Much has been written about controlling the minimum-outside-air quantity in variable-air-volume (VAV) air-handling systems. Instead of debating the merits of various control methods, this article will discuss how to apply the mixed-air-plenum pressure method and why it works.
Although most buildings require outside air to make up exhausts and meet ventilation needs, other buildings require a constant minimum quantity of outside air. In constant-volume systems, the minimum required outside-air quantity is a constant percentage of the constant supply-air quantity. Therefore, a fixed outside-air damper position provides the fixed minimum-outside-air quantity.
In VAV systems, the supply-air quantity varies with load, but the minimum required outside-air quantity does not change. Exhausts, such as toilet exhausts, might be constant regardless of load. Design occupancy and the resulting outside-air quantity required for ventilation also might be constant. If the minimum required outside-air quantity remains constant, but the supply-air quantity decreases, the minimum required outside-air quantity increases as a percentage of the supply-air quantity. When a system operates with minimum outside air (and an economizer is not active), a fixed minimum-outside-air damper position will result in smaller amounts of outside air as the VAV supply-air quantity decreases.

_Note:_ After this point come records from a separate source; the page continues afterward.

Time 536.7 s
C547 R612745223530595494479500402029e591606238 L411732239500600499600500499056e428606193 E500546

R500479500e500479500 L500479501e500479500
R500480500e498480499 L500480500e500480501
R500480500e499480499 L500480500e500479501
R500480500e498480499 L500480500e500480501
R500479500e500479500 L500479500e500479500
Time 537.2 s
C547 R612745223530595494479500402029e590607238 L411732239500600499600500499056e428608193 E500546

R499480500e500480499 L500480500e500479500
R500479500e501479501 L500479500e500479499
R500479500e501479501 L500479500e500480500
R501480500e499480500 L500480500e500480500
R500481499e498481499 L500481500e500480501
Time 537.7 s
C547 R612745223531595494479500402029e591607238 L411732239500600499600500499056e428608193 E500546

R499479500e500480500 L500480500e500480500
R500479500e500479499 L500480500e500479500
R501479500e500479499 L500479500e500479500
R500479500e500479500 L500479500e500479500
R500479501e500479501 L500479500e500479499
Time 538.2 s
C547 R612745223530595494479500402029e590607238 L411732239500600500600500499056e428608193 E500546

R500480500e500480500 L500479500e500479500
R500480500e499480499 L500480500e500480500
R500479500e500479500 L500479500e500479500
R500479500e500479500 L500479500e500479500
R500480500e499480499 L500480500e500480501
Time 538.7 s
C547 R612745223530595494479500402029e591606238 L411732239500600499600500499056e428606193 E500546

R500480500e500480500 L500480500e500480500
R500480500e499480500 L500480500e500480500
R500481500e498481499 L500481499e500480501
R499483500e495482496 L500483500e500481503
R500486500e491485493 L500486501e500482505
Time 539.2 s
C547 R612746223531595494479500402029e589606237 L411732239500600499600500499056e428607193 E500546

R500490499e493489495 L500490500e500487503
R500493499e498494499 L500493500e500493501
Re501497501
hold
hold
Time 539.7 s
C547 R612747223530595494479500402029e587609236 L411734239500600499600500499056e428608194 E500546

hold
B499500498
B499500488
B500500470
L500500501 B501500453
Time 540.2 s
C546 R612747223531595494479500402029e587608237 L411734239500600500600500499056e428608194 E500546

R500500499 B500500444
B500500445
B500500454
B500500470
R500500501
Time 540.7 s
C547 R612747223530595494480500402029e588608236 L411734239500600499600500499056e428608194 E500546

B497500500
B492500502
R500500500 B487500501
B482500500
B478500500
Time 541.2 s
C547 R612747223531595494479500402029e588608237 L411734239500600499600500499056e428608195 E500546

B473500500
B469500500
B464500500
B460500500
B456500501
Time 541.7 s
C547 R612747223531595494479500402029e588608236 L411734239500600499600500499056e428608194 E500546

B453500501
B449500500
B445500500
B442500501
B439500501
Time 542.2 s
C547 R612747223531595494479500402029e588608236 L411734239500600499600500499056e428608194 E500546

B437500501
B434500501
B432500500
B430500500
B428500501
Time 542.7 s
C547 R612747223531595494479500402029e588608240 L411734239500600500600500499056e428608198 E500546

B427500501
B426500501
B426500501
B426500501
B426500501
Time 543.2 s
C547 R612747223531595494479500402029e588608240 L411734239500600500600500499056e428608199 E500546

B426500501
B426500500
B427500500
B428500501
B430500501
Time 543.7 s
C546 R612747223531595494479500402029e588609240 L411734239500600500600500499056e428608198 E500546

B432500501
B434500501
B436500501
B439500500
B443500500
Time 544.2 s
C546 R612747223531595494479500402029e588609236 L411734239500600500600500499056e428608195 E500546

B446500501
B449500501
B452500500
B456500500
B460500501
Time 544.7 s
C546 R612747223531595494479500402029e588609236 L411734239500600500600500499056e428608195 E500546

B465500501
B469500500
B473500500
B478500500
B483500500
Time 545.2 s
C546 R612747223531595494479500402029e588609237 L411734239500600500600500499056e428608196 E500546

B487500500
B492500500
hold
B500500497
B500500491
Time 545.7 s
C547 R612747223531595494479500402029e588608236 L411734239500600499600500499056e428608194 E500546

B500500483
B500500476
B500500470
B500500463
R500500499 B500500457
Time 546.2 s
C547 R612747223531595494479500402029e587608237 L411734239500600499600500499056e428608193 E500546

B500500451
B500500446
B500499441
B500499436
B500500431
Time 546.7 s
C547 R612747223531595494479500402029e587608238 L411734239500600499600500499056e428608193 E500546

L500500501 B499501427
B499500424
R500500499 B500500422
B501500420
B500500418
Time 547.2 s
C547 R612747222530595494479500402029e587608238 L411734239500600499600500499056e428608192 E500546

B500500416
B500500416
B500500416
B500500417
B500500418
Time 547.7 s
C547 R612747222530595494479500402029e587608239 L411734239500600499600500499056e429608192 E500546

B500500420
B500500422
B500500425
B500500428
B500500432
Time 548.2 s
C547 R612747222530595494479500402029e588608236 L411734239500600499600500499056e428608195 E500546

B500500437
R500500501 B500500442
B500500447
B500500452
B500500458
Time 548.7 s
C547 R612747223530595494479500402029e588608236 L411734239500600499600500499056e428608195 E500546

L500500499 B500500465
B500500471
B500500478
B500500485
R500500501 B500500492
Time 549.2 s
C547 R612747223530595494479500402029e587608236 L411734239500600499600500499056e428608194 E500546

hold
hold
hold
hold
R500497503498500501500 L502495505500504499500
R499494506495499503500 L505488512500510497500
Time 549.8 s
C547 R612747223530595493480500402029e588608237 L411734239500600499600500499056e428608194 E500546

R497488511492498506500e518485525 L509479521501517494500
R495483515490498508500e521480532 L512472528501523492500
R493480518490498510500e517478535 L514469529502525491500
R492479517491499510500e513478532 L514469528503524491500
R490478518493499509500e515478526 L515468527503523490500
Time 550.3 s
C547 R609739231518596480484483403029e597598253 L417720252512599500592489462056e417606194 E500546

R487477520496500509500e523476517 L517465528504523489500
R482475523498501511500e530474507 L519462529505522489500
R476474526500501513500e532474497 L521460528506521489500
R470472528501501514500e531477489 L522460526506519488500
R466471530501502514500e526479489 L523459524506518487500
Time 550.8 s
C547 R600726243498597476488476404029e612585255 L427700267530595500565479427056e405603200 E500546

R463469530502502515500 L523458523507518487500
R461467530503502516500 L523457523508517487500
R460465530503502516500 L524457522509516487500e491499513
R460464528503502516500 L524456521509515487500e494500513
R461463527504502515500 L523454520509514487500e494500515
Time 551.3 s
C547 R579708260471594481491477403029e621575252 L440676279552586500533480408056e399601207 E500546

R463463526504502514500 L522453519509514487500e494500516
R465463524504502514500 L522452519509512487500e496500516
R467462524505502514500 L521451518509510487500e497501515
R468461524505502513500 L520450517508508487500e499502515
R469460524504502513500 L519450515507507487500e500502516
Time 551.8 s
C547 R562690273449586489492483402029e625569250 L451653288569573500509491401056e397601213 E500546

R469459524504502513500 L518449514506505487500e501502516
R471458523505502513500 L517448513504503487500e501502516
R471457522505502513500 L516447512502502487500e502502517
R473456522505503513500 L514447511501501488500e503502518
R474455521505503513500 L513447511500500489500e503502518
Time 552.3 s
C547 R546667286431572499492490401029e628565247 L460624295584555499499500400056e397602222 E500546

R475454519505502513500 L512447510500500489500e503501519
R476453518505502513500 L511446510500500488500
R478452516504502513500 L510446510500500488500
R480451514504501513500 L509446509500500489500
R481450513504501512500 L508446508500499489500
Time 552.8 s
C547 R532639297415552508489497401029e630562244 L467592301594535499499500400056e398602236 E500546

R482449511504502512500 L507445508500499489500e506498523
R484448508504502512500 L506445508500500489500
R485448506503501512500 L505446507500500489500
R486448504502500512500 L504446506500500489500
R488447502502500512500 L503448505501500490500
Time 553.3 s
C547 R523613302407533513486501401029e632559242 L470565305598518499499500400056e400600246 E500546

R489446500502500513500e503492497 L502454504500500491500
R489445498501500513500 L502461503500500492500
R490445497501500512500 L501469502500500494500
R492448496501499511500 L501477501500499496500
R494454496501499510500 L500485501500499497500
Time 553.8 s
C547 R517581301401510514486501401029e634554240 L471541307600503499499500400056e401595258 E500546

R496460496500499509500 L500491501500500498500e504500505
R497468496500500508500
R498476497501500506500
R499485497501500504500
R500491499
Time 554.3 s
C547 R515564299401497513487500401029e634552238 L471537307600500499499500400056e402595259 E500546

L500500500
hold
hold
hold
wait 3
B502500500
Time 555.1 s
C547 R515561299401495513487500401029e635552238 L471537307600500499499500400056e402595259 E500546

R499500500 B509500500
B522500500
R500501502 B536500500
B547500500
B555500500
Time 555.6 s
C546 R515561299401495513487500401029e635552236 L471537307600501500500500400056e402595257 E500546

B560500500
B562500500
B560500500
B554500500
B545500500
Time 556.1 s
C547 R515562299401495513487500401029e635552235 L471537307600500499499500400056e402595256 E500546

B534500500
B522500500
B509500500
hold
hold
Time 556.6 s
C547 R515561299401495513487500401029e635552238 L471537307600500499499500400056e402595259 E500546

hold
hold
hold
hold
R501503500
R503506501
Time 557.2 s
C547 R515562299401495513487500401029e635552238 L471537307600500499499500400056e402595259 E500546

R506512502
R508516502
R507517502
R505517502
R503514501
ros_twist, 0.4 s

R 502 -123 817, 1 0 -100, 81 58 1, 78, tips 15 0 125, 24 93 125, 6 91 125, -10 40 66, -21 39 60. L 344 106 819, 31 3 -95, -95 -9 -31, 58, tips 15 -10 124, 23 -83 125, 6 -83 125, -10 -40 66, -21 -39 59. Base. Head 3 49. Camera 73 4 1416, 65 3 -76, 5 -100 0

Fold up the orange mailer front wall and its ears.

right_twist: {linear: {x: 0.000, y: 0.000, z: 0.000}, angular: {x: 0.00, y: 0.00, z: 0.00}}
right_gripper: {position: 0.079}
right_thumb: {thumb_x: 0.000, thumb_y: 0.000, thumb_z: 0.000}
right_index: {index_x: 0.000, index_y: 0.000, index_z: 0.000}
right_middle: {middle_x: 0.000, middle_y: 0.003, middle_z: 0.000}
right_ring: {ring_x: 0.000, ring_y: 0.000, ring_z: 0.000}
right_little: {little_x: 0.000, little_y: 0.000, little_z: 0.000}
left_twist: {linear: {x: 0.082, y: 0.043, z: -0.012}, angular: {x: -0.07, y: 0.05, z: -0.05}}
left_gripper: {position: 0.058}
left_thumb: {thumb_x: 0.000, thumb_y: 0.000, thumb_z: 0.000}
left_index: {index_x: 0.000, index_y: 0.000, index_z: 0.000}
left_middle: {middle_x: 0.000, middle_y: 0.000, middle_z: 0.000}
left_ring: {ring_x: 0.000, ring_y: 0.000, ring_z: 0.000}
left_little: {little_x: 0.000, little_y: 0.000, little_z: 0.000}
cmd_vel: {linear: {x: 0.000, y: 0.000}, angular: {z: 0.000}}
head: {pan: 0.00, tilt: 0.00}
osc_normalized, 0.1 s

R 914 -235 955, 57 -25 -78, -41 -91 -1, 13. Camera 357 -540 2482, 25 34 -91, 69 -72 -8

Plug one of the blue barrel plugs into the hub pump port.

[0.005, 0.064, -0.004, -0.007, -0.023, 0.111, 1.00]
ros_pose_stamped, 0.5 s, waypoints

The system needs a way to control the outside-air quantity to maintain the desired minimum. Several methods have been employed, such as:
Direct measurement. Outside-air quantity can be measured directly by pitot or electronic device. The outside-air damper modulates as required to deliver the minimum outside-air quantity. The technique measures outside air directly, independent of and unaffected by other control loops.
The method has been criticized because it can be difficult to measure the low velocities involved accurately, but some of the difficulties have been overcome by advancements in hot-wire anemometers and related technologies. The method also does not address other control considerations, such as controlling the return fan. A return fan that runs too fast can depressurize a building. A return fan that runs too slow can result in outside air being sucked in through the relief/spill damper (Damper 1 in Figure 1).
Fan tracking. Fan tracking measures supply and return airflows. The return-fan capacity is controlled to maintain a constant difference between supply and return airflow.
The method is appealing because it measures the quantities of interest more or less directly. As previously mentioned, the direct-measurement method does not always measure low air velocities accurately; however, fan tracking reduces this risk by measuring airflow at duct velocity.
Nevertheless, the method has been criticized because inaccurate outside-air-quantity measurements are the result of the cumulative inaccuracy of two independent measurements (supply and return airflow). Additionally, the method applies only to systems that have return fans.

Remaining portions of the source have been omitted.